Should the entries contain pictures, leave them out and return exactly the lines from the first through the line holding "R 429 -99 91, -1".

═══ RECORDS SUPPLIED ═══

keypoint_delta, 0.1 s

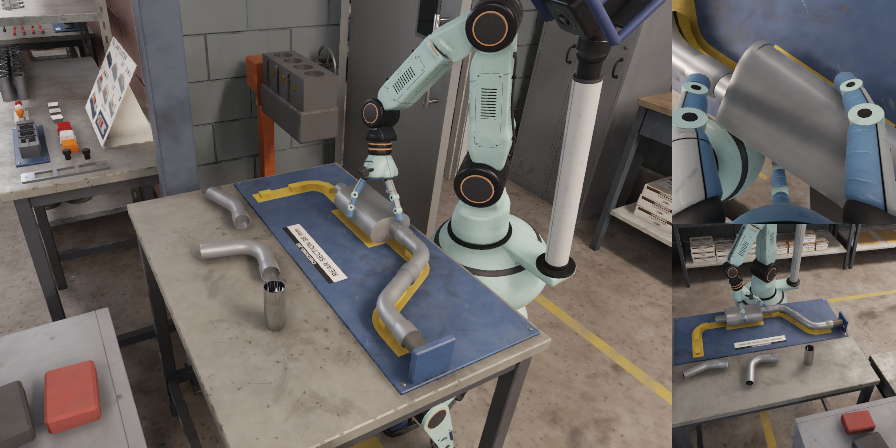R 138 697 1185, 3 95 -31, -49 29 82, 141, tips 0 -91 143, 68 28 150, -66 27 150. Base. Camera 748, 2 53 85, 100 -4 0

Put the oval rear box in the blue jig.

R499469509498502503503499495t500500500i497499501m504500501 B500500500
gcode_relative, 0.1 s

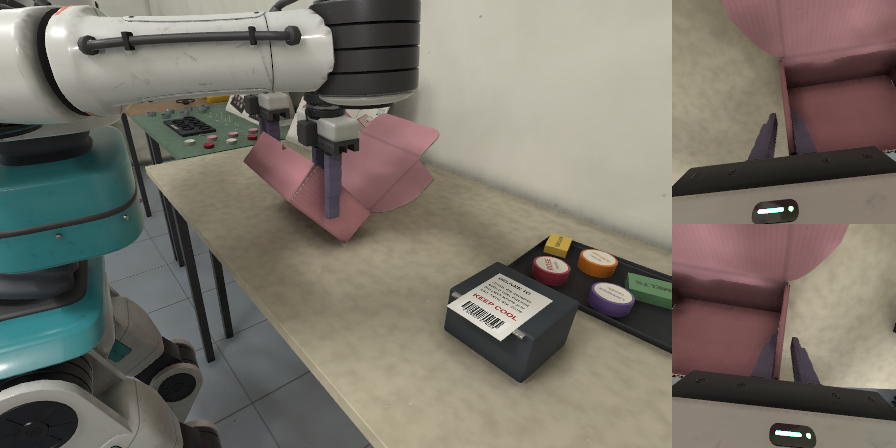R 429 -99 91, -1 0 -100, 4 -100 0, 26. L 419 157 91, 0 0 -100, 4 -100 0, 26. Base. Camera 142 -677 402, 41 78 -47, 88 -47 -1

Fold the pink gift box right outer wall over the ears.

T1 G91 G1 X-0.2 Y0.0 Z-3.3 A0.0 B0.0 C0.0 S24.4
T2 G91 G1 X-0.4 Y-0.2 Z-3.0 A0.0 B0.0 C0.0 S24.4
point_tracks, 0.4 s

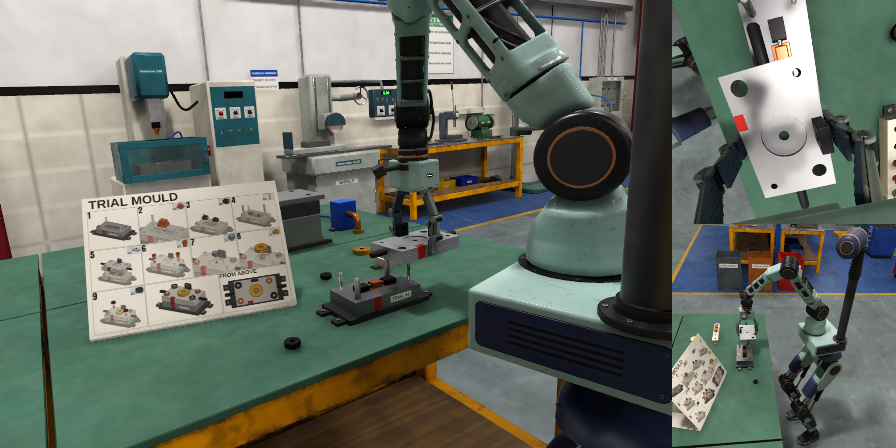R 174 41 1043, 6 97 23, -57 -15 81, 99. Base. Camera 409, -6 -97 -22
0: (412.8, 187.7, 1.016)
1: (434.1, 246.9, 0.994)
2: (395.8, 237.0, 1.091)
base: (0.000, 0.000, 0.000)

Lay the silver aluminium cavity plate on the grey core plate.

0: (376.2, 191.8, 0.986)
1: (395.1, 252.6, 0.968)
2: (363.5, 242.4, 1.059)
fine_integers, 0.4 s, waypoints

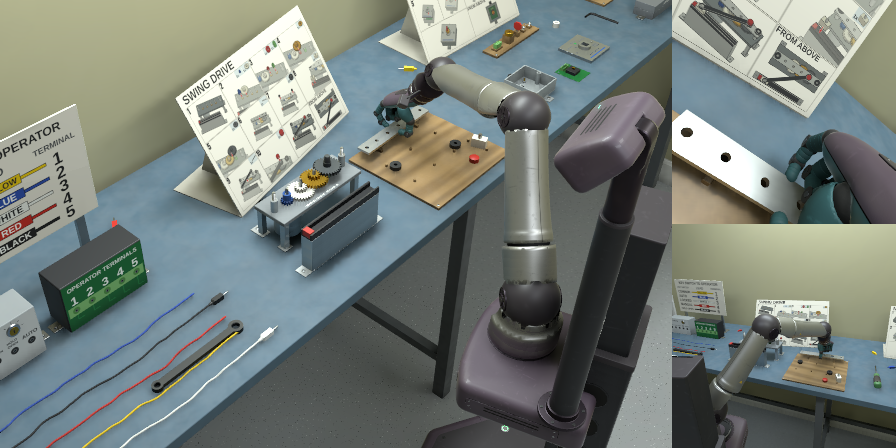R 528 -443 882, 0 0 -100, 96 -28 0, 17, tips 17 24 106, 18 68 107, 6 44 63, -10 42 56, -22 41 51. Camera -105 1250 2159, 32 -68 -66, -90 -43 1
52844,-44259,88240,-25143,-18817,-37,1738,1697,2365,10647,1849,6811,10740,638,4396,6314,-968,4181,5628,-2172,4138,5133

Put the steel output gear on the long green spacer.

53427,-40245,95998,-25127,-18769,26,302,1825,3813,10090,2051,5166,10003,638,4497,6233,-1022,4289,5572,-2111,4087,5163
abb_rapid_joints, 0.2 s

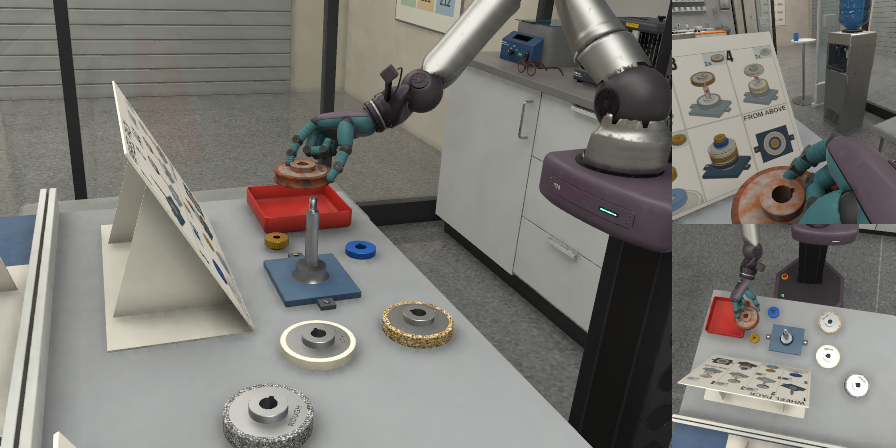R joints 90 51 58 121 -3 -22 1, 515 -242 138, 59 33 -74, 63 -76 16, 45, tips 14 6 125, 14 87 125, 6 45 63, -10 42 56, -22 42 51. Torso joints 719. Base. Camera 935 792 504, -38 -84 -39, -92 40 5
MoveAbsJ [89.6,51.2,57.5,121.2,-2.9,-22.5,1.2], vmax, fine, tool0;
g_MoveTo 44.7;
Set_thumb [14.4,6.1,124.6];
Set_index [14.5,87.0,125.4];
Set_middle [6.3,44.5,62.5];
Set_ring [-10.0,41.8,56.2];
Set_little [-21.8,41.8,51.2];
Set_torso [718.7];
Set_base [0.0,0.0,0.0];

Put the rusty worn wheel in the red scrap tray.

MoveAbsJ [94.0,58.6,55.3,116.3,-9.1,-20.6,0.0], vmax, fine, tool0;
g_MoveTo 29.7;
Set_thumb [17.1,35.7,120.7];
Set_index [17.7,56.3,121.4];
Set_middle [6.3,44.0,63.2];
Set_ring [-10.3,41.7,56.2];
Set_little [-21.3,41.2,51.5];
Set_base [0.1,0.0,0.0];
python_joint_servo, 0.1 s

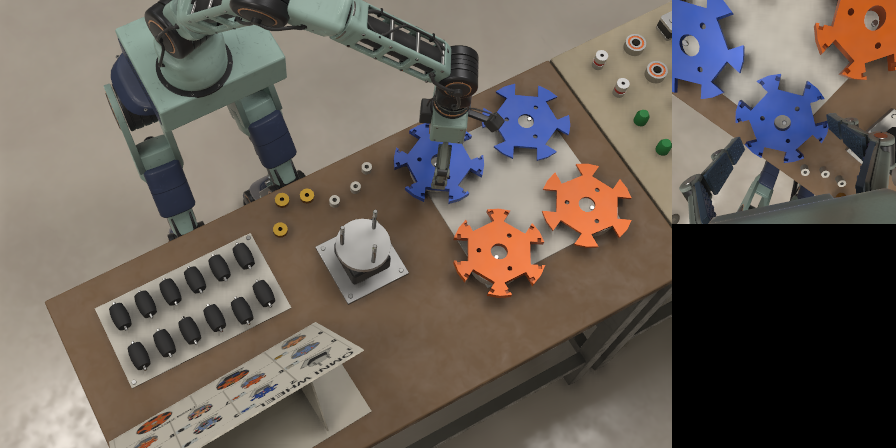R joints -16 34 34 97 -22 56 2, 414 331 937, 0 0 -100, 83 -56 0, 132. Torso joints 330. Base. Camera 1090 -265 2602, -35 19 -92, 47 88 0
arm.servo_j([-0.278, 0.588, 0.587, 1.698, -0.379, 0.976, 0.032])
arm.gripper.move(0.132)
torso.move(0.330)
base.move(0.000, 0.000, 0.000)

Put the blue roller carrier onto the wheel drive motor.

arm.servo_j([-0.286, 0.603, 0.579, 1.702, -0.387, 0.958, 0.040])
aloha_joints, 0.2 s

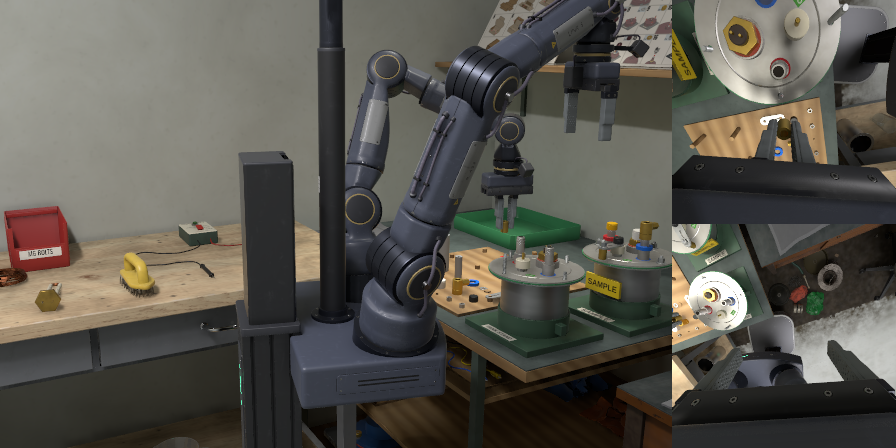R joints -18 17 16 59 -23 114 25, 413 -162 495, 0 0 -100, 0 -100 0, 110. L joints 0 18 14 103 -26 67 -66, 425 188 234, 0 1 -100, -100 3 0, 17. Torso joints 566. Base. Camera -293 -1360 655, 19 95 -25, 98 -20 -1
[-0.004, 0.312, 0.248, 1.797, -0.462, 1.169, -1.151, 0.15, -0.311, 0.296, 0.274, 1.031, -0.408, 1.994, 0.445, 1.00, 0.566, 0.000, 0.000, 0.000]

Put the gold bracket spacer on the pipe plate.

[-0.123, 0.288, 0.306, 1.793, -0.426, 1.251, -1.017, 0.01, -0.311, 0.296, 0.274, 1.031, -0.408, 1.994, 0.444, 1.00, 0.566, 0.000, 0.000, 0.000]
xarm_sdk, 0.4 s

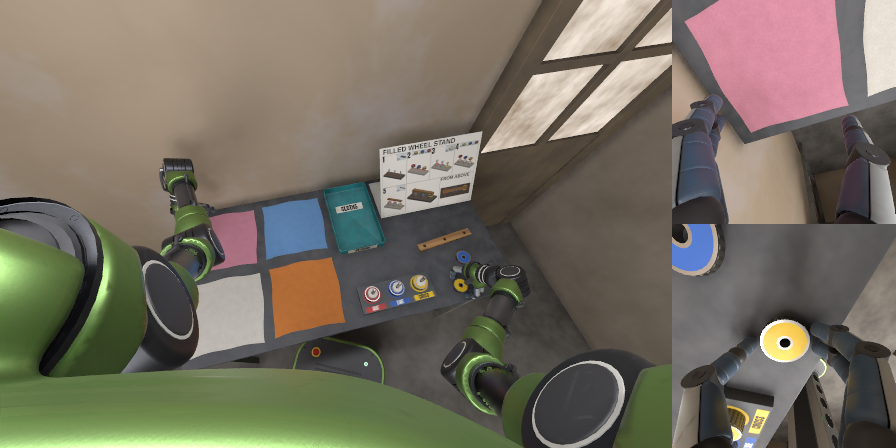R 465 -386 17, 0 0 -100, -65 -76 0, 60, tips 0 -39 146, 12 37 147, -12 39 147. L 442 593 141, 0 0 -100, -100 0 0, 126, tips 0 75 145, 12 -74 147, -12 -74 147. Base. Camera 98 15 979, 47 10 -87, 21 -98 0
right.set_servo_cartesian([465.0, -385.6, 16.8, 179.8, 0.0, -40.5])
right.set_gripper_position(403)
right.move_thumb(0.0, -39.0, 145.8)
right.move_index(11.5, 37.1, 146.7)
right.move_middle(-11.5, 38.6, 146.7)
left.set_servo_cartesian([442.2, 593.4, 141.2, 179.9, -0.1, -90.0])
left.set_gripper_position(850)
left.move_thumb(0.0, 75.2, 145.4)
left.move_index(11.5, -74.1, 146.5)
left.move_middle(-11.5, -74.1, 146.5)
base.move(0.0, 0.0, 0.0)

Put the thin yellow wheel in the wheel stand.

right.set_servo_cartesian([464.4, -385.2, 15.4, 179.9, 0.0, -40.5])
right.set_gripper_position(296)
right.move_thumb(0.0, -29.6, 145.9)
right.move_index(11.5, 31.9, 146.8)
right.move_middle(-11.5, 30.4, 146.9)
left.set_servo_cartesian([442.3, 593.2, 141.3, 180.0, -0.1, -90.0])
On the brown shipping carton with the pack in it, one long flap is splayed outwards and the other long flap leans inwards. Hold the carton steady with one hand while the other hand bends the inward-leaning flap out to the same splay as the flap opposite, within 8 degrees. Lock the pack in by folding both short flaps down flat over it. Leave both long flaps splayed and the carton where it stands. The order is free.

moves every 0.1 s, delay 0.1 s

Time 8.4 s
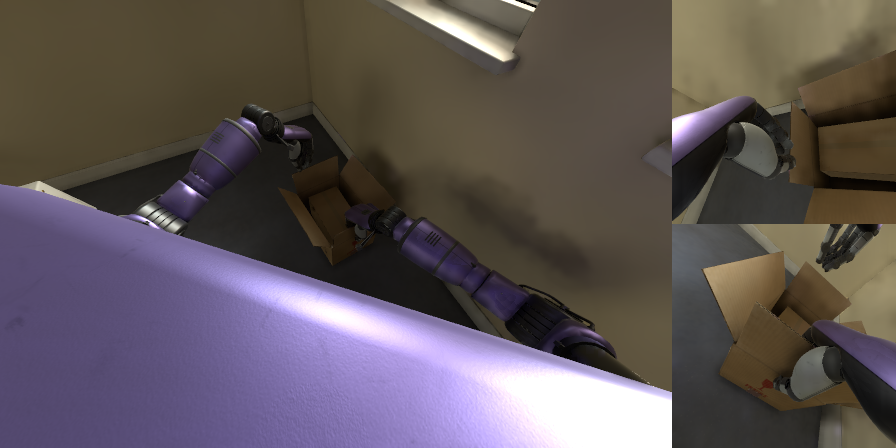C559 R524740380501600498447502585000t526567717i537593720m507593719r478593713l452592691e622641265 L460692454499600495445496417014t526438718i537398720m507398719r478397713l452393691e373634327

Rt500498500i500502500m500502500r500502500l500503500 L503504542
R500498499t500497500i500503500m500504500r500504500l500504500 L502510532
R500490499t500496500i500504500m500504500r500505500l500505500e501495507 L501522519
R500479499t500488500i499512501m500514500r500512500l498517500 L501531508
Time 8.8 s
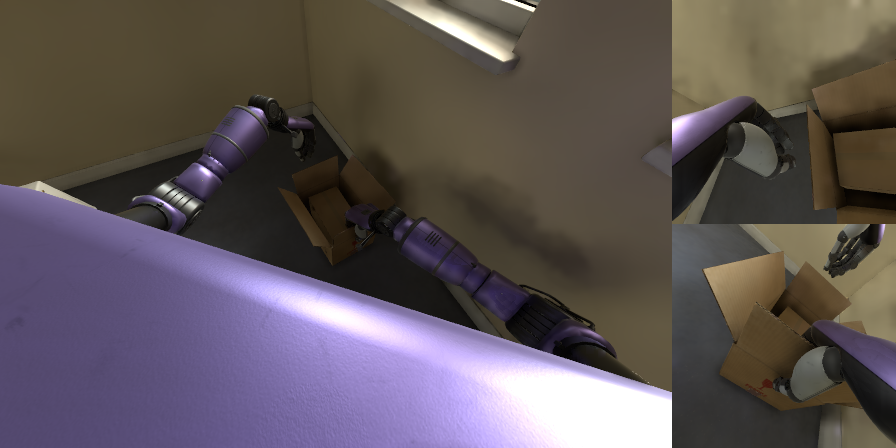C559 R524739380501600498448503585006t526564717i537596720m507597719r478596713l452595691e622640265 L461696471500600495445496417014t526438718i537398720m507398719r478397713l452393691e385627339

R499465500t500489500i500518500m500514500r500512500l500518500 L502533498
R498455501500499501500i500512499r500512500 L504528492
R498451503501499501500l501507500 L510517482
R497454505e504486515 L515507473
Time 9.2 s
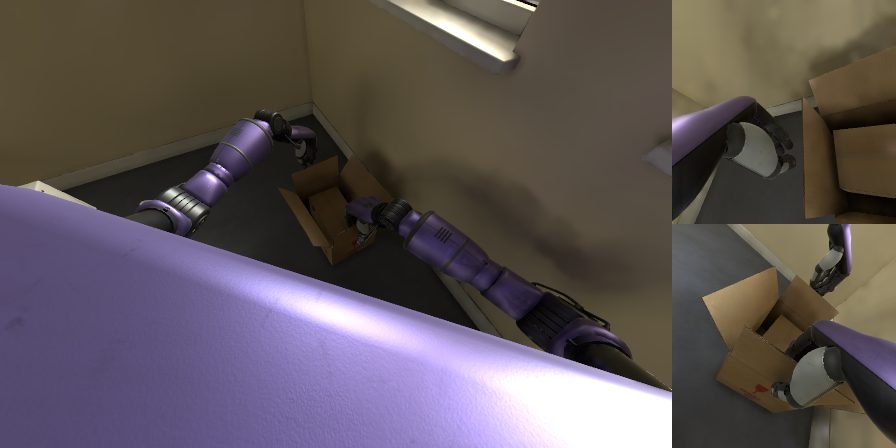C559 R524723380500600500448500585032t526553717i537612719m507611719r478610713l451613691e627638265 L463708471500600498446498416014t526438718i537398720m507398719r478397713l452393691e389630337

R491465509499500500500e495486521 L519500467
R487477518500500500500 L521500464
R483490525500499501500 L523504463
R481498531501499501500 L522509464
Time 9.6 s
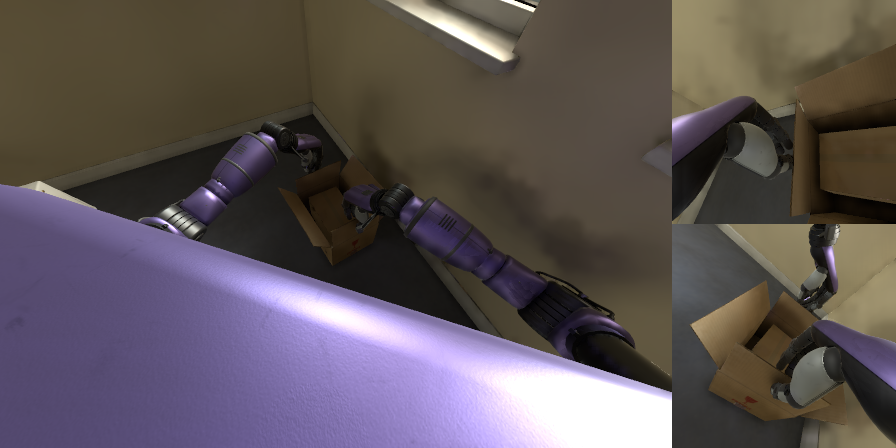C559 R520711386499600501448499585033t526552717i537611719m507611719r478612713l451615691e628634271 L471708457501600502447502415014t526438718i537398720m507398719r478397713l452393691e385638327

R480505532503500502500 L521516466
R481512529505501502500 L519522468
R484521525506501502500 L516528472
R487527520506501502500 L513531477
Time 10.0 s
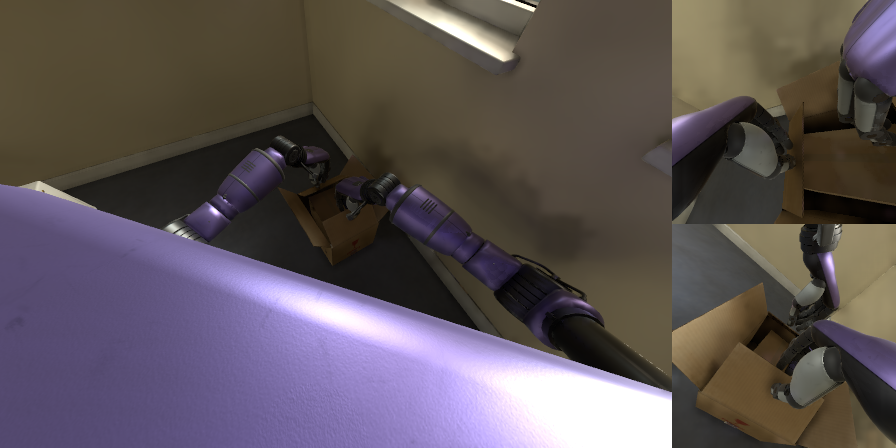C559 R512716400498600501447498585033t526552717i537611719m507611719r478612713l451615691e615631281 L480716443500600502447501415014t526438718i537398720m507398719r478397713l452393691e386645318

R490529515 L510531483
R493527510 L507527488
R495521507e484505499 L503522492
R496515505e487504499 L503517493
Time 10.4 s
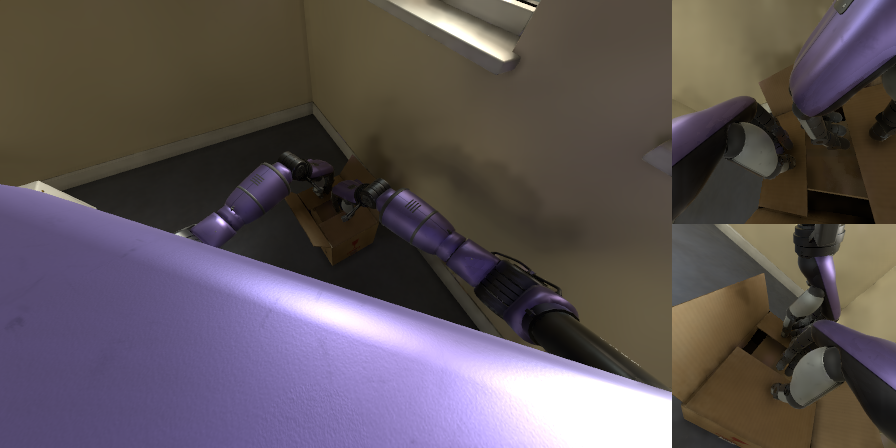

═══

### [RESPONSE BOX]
keypoint_delta, 0.1 s

R 138 697 1185, 3 95 -31, -49 29 82, 141, tips 0 -91 143, 68 28 150, -66 27 150. Base. Camera 748, 2 53 85, 100 -4 0

Put the oval rear box in the blue jig.

R499469509498502503503499495t500500500i497499501m504500501 B500500500
gcode_relative, 0.1 s

R 429 -99 91, -1 0 -100, 4 -100 0, 26. L 419 157 91, 0 0 -100, 4 -100 0, 26. Base. Camera 142 -677 402, 41 78 -47, 88 -47 -1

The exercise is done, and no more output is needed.